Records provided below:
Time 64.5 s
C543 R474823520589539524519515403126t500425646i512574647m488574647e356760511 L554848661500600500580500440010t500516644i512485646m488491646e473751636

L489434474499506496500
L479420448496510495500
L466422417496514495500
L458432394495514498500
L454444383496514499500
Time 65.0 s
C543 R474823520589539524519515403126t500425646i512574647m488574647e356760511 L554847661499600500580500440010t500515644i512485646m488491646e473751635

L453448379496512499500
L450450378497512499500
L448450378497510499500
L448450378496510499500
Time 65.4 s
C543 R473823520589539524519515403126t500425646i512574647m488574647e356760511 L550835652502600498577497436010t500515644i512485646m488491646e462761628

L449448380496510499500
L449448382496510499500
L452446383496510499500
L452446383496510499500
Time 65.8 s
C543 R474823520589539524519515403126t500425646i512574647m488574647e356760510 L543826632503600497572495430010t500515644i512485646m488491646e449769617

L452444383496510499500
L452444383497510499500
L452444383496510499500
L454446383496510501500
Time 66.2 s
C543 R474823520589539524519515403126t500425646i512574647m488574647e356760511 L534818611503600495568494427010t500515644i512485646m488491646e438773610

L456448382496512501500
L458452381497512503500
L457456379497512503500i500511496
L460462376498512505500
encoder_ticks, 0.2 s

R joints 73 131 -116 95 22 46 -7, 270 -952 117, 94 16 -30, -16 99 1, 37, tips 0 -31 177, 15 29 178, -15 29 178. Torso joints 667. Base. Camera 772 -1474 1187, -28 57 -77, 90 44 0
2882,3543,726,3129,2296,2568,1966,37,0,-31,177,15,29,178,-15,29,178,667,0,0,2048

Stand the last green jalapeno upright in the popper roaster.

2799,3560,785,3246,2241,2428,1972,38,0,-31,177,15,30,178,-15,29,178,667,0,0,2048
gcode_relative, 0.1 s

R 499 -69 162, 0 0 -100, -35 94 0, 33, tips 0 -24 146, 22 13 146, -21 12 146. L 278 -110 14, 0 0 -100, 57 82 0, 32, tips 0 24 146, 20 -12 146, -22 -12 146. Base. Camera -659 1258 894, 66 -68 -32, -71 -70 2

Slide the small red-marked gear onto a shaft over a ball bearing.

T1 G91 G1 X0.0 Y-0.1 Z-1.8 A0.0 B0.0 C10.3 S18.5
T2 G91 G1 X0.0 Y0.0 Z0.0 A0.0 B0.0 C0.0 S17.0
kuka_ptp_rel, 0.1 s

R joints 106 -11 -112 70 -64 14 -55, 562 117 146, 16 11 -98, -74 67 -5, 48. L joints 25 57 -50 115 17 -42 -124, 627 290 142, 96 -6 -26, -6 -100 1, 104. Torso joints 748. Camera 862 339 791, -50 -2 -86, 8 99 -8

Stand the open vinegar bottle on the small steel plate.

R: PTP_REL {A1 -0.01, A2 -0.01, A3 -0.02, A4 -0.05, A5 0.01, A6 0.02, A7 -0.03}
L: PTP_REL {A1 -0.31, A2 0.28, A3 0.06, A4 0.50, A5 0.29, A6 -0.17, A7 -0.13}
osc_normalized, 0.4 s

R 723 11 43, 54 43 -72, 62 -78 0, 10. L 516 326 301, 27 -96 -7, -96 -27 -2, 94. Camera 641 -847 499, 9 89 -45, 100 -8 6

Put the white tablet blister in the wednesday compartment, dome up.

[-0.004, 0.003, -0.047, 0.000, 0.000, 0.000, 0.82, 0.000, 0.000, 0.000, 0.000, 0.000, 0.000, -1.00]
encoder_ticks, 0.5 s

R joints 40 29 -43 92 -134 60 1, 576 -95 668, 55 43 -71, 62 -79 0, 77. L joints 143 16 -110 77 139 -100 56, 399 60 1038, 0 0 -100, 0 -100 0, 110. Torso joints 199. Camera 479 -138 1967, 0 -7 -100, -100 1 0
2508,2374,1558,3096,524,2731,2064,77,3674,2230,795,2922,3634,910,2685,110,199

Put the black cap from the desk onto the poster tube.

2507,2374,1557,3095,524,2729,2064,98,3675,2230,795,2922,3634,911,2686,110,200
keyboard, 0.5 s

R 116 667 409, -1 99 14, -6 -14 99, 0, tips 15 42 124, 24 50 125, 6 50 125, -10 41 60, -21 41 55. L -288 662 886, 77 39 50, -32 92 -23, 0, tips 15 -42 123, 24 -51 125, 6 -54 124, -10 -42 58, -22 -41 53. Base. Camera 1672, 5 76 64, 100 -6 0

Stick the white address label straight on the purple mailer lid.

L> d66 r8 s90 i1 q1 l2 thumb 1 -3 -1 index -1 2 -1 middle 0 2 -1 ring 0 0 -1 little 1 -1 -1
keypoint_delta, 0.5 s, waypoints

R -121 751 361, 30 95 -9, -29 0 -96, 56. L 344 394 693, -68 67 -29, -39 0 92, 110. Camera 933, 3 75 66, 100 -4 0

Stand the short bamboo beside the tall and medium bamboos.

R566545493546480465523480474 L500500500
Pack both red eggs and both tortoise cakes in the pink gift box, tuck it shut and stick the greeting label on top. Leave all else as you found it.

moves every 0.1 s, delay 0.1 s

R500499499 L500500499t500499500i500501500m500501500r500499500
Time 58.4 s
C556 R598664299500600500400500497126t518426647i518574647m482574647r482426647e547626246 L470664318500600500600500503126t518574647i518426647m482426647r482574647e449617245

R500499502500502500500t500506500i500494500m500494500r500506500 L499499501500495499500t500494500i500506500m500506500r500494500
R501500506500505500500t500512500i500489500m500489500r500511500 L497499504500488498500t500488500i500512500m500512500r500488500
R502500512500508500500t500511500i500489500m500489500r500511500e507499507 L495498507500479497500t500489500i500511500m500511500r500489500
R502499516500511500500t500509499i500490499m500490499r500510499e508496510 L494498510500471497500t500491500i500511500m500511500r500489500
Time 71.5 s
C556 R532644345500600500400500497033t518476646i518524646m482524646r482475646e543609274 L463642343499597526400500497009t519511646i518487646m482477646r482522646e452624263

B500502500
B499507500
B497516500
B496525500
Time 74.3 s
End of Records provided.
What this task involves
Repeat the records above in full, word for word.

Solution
Time 64.5 s
C543 R474823520589539524519515403126t500425646i512574647m488574647e356760511 L554848661500600500580500440010t500516644i512485646m488491646e473751636

L489434474499506496500
L479420448496510495500
L466422417496514495500
L458432394495514498500
L454444383496514499500
Time 65.0 s
C543 R474823520589539524519515403126t500425646i512574647m488574647e356760511 L554847661499600500580500440010t500515644i512485646m488491646e473751635

L453448379496512499500
L450450378497512499500
L448450378497510499500
L448450378496510499500
Time 65.4 s
C543 R473823520589539524519515403126t500425646i512574647m488574647e356760511 L550835652502600498577497436010t500515644i512485646m488491646e462761628

L449448380496510499500
L449448382496510499500
L452446383496510499500
L452446383496510499500
Time 65.8 s
C543 R474823520589539524519515403126t500425646i512574647m488574647e356760510 L543826632503600497572495430010t500515644i512485646m488491646e449769617

L452444383496510499500
L452444383497510499500
L452444383496510499500
L454446383496510501500
Time 66.2 s
C543 R474823520589539524519515403126t500425646i512574647m488574647e356760511 L534818611503600495568494427010t500515644i512485646m488491646e438773610

L456448382496512501500
L458452381497512503500
L457456379497512503500i500511496
L460462376498512505500
encoder_ticks, 0.2 s

R joints 73 131 -116 95 22 46 -7, 270 -952 117, 94 16 -30, -16 99 1, 37, tips 0 -31 177, 15 29 178, -15 29 178. Torso joints 667. Base. Camera 772 -1474 1187, -28 57 -77, 90 44 0
2882,3543,726,3129,2296,2568,1966,37,0,-31,177,15,29,178,-15,29,178,667,0,0,2048

Stand the last green jalapeno upright in the popper roaster.

2799,3560,785,3246,2241,2428,1972,38,0,-31,177,15,30,178,-15,29,178,667,0,0,2048
gcode_relative, 0.1 s

R 499 -69 162, 0 0 -100, -35 94 0, 33, tips 0 -24 146, 22 13 146, -21 12 146. L 278 -110 14, 0 0 -100, 57 82 0, 32, tips 0 24 146, 20 -12 146, -22 -12 146. Base. Camera -659 1258 894, 66 -68 -32, -71 -70 2

Slide the small red-marked gear onto a shaft over a ball bearing.

T1 G91 G1 X0.0 Y-0.1 Z-1.8 A0.0 B0.0 C10.3 S18.5
T2 G91 G1 X0.0 Y0.0 Z0.0 A0.0 B0.0 C0.0 S17.0
kuka_ptp_rel, 0.1 s

R joints 106 -11 -112 70 -64 14 -55, 562 117 146, 16 11 -98, -74 67 -5, 48. L joints 25 57 -50 115 17 -42 -124, 627 290 142, 96 -6 -26, -6 -100 1, 104. Torso joints 748. Camera 862 339 791, -50 -2 -86, 8 99 -8

Stand the open vinegar bottle on the small steel plate.

R: PTP_REL {A1 -0.01, A2 -0.01, A3 -0.02, A4 -0.05, A5 0.01, A6 0.02, A7 -0.03}
L: PTP_REL {A1 -0.31, A2 0.28, A3 0.06, A4 0.50, A5 0.29, A6 -0.17, A7 -0.13}
osc_normalized, 0.4 s

R 723 11 43, 54 43 -72, 62 -78 0, 10. L 516 326 301, 27 -96 -7, -96 -27 -2, 94. Camera 641 -847 499, 9 89 -45, 100 -8 6

Put the white tablet blister in the wednesday compartment, dome up.

[-0.004, 0.003, -0.047, 0.000, 0.000, 0.000, 0.82, 0.000, 0.000, 0.000, 0.000, 0.000, 0.000, -1.00]
encoder_ticks, 0.5 s

R joints 40 29 -43 92 -134 60 1, 576 -95 668, 55 43 -71, 62 -79 0, 77. L joints 143 16 -110 77 139 -100 56, 399 60 1038, 0 0 -100, 0 -100 0, 110. Torso joints 199. Camera 479 -138 1967, 0 -7 -100, -100 1 0
2508,2374,1558,3096,524,2731,2064,77,3674,2230,795,2922,3634,910,2685,110,199

Put the black cap from the desk onto the poster tube.

2507,2374,1557,3095,524,2729,2064,98,3675,2230,795,2922,3634,911,2686,110,200
keyboard, 0.5 s

R 116 667 409, -1 99 14, -6 -14 99, 0, tips 15 42 124, 24 50 125, 6 50 125, -10 41 60, -21 41 55. L -288 662 886, 77 39 50, -32 92 -23, 0, tips 15 -42 123, 24 -51 125, 6 -54 124, -10 -42 58, -22 -41 53. Base. Camera 1672, 5 76 64, 100 -6 0

Stick the white address label straight on the purple mailer lid.

L> d66 r8 s90 i1 q1 l2 thumb 1 -3 -1 index -1 2 -1 middle 0 2 -1 ring 0 0 -1 little 1 -1 -1
keypoint_delta, 0.5 s, waypoints

R -121 751 361, 30 95 -9, -29 0 -96, 56. L 344 394 693, -68 67 -29, -39 0 92, 110. Camera 933, 3 75 66, 100 -4 0

Stand the short bamboo beside the tall and medium bamboos.

R566545493546480465523480474 L500500500
Pack both red eggs and both tortoise cakes in the pink gift box, tuck it shut and stick the greeting label on top. Leave all else as you found it.

moves every 0.1 s, delay 0.1 s

R500499499 L500500499t500499500i500501500m500501500r500499500
Time 58.4 s
C556 R598664299500600500400500497126t518426647i518574647m482574647r482426647e547626246 L470664318500600500600500503126t518574647i518426647m482426647r482574647e449617245

R500499502500502500500t500506500i500494500m500494500r500506500 L499499501500495499500t500494500i500506500m500506500r500494500
R501500506500505500500t500512500i500489500m500489500r500511500 L497499504500488498500t500488500i500512500m500512500r500488500
R502500512500508500500t500511500i500489500m500489500r500511500e507499507 L495498507500479497500t500489500i500511500m500511500r500489500
R502499516500511500500t500509499i500490499m500490499r500510499e508496510 L494498510500471497500t500491500i500511500m500511500r500489500
Time 71.5 s
C556 R532644345500600500400500497033t518476646i518524646m482524646r482475646e543609274 L463642343499597526400500497009t519511646i518487646m482477646r482522646e452624263

B500502500
B499507500
B497516500
B496525500
Time 74.3 s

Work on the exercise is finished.